Volume 1 – Arco 1
Capítulo 13: A Floresta Negra
Estava de noite. Tudo o que vivi pareceu nunca ter acontecido. Estava sentado e tremendo dentro de um carro. Sirenes e vozes tumultuosas soavam, de perto.
O meu corpo tremia, doía, ardia e eu chorava mesmo que não quisesse. Estava sozinho; não tinha controle. O único sentimento que me assombrava era o pânico.
Os berros e os gritos ainda ecoavam incessantemente nos meus ouvidos, quebrando minha mente em pedaços e eu tentava, a todo o custo, reconstruir, mas era em vão.
Eu não tinha mais controle. À frente, o reflexo do menino no retrovisor. Uma única lágrima caindo pelo rosto e um olhar vazio, delgado e de lado.
Parecia uma pintura renascentista. Lúcifer expulso do céu e enviado ao inferno por seu pai. Absorvido em seu ódio e tristeza.
Sozinho e sem controle.
E então... despertei.
Gleen estava me olhando com preocupação. O lobo branco dormia sob os meus pés. Pelo jeito que ainda estava com orelhas para cima, parecia ter dormido há pouco tempo.
— O que houve?
— Mestre, você desmaiou. Estava cuidando do senhor até que acordasse.
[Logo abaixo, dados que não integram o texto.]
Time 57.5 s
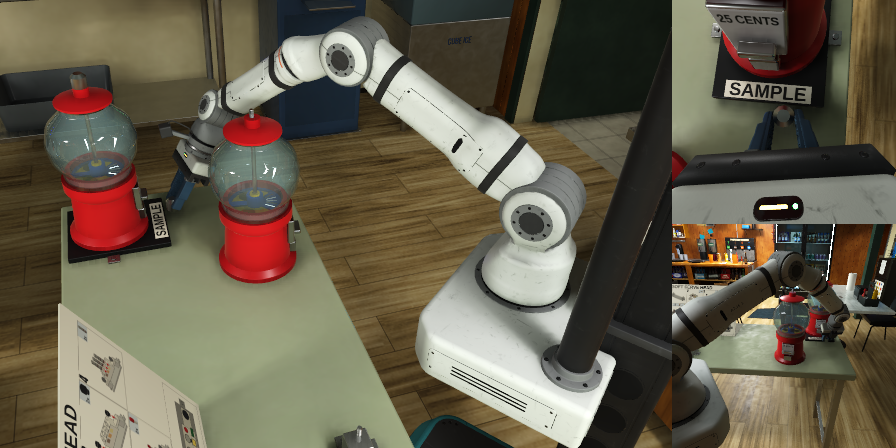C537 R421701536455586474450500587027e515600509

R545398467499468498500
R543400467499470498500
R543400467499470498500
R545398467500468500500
— Estou bem agora. Quanto tempo passou? — questionei.
— Apenas algumas horas. Estou vigiando desde então.
— Ah. Entendi. Obrigado, mas já pode sair. Estou bem. — Gleen tinha olheiras enormes, então o dispensei.
Antes de sair, ainda certificou-se mais uma dúzia de vezes de que eu estava bem. Quando lhe ameacei, ele finalmente deu no pé.
Suspirei aliviado e me joguei no trono, olhando as mensagens que ressoavam do dia anterior. Cristal acabou não evoluindo.
Não estava muito preocupado com isso. Dentro de Vangloria as chances de evolução eram baixíssimas. Era até uma surpresa tantos terem evoluído.
Aqui as chances são maiores ou estou com sorte?
Continuei sentado. O sonho que tive me trouxe memórias que pensei ter esquecido há muito tempo. Memórias que eu não queria tocar.
Um passado distante e amargo.
Olhei para a loba. Ainda dormia, mas sempre estava atenta a tudo. Um ótimo trabalho. Ela deveria ter caído de exaustão.
Decidi deixá-la descansar, por ora. Comecei a organizar meus próximos passos. Com a ameaça eliminada, voltamos ao início.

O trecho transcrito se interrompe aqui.